И сад шумел и гроздья винограда
На солнце зрели. Понт - остался Понтом,
Пейзаж - всё тот же, как при древних греках,
Лишь греков нет – их сдуло ветром в Лету
И варвары живут на побережье.
1 сентября
Первое число. Водораздел.
В осень погрузившись по колено
Парк под утро взмок и пропотел
Море взбаламучено и пенно.
И цикады нынче – ни гу-гу,
Только моря шум.

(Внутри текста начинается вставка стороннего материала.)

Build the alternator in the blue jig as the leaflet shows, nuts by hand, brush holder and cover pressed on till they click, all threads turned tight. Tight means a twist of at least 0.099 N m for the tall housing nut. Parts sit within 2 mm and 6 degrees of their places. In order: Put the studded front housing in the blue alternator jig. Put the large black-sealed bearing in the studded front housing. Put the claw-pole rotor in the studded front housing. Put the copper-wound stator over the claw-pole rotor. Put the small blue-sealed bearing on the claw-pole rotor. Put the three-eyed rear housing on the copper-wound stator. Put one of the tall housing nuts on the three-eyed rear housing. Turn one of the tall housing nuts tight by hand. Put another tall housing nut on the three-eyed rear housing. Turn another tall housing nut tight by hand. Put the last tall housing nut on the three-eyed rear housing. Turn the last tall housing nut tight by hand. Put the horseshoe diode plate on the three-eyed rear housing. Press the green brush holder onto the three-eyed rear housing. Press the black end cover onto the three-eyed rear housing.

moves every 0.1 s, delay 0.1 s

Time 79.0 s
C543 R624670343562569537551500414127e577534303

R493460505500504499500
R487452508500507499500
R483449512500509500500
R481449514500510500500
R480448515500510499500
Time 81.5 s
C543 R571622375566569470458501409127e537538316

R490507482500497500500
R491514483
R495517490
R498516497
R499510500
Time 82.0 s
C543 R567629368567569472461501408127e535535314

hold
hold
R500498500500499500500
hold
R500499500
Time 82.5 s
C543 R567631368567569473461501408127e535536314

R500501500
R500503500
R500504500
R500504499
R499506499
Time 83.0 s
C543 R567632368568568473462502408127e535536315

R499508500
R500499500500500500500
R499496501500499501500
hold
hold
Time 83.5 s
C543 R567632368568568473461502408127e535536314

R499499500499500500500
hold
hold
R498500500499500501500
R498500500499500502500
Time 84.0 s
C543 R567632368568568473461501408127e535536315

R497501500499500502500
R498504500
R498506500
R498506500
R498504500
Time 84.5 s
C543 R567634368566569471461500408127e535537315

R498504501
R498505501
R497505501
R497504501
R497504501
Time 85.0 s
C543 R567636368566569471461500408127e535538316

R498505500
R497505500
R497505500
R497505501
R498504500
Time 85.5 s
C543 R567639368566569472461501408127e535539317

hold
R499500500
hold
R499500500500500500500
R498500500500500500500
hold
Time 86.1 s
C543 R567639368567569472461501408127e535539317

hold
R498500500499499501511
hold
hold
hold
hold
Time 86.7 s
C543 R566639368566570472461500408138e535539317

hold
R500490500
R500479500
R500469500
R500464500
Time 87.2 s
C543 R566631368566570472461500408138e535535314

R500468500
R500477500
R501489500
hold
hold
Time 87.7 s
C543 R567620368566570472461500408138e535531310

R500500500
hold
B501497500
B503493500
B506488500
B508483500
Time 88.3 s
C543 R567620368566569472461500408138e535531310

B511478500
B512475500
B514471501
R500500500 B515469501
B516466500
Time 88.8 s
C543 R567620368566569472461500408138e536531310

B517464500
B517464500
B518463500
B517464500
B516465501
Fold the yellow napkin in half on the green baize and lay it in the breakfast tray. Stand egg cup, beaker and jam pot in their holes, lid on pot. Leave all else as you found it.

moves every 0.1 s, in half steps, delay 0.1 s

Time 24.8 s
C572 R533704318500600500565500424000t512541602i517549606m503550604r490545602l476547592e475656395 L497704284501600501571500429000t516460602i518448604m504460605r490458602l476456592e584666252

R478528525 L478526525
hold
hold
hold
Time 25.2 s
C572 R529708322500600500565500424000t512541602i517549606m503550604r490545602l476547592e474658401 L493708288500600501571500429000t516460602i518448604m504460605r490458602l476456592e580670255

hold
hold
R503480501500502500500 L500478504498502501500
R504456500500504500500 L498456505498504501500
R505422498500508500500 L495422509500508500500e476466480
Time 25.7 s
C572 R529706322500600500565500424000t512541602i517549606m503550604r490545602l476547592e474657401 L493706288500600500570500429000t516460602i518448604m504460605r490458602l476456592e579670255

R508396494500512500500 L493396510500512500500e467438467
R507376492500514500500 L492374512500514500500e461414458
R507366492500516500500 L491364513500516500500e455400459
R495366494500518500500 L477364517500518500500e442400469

А у откоса
Россыпью, сидят на берегу
Чайки, словно бывшие матросы
Мокрые, нахохленные – в ряд,
От камней почти неотличимы.
Облака укутали закат
Пеленой, как сероватым дымом.
Опустел, недавно людный, пляж,
И земля красна, и воздух влажен.
И привычный крымский наш пейзаж
Марсианским сделался пейзажем.
ЕБЖ
Ой, неладное что то творится,
Что-то с чем-то опять не срослось,
Мир вокруг стал похож на больницу,
В затхлом воздухе - нервная злость,
Отвращение, скука, усталость,
из-под ног уплывает земля…
Ощущение, будто осталось
Жизни этой – всего ни хуя.
Е.Б.Ж. - я поеду на море,
Чьё дыхание слышу уже,
Всё плохое забудется вскоре,
Е.б.ж., е.б.ж., е.б.ж.
Будем петь и смеяться, как дети,
закрутившись на вираже,
хорошо будет жить нам на свете.
Е.Б.Ж
Русская плясовая
Прибежали в избу дети
И позвали праотца.
Мы, - кричат, - за мир в ответе,
Ом-ца дрицца оп-ца-ца.
(«Полно, дети, что за дичь?
Этот клич смешон немало»-
Молвил им Иван Ильич
Из-под смертного завала.
Молодёжь не слышит вроде
Глас Ивана Ильича,
И Иван Ильич уходит,
Еле ноги волоча).
Ворон к ворону стремится
Ворон ворона клюёт -
Я, - кричит, - уже не птица,
Я советский самолёт!
Я – сверхновый истребитель,
Сверхсекретноскоростной.
Никому не хватит прыти,
Чтобы справиться со мной!
Эх вы сени, мои сени,
Мои сени бытия…
Достоевский хоть и гений…
Ну а кто у нас не гений?
Вот, к примеру, ты, иль я….
Нет, рабом я сроду не был,
Не сидел в кутузке я.
Только воли мне и треба
Вдоль равнины русския…
Мчатся тучи, вьются тучи,
Черные, летучие…
По какому случаю
Я себя так мучаю?
Я понять себя хочу,
Смысла я в себе ищу,
Оттого себя я мучу,
Оттого-то и грущу.
Ух, как весел русский пляс!
Но не весел мой рассказ.
Ну и что, что он не весел -
он закончился как раз
Монолог
Императрица Анна любила стрелять ворон
Из окон собственного дворца
В Петербурге, каждый раз нанося урон
Нашему поголовью; но истребить до конца
Нас, может, и не хотела (слава Богу, и не могла б,
если бы и хотела); мнящий себя - царём,
Сверхчеловеком Ницше – тоже всего лишь раб
времени, обстоятельств… что говорить о нём?
Он (она) позабудется, станет одной строкой –
дескать, «такой (такая) правили с… и до…».
Следом пришла другая, или пришёл другой
(их имена историки вспомнят потом с трудом).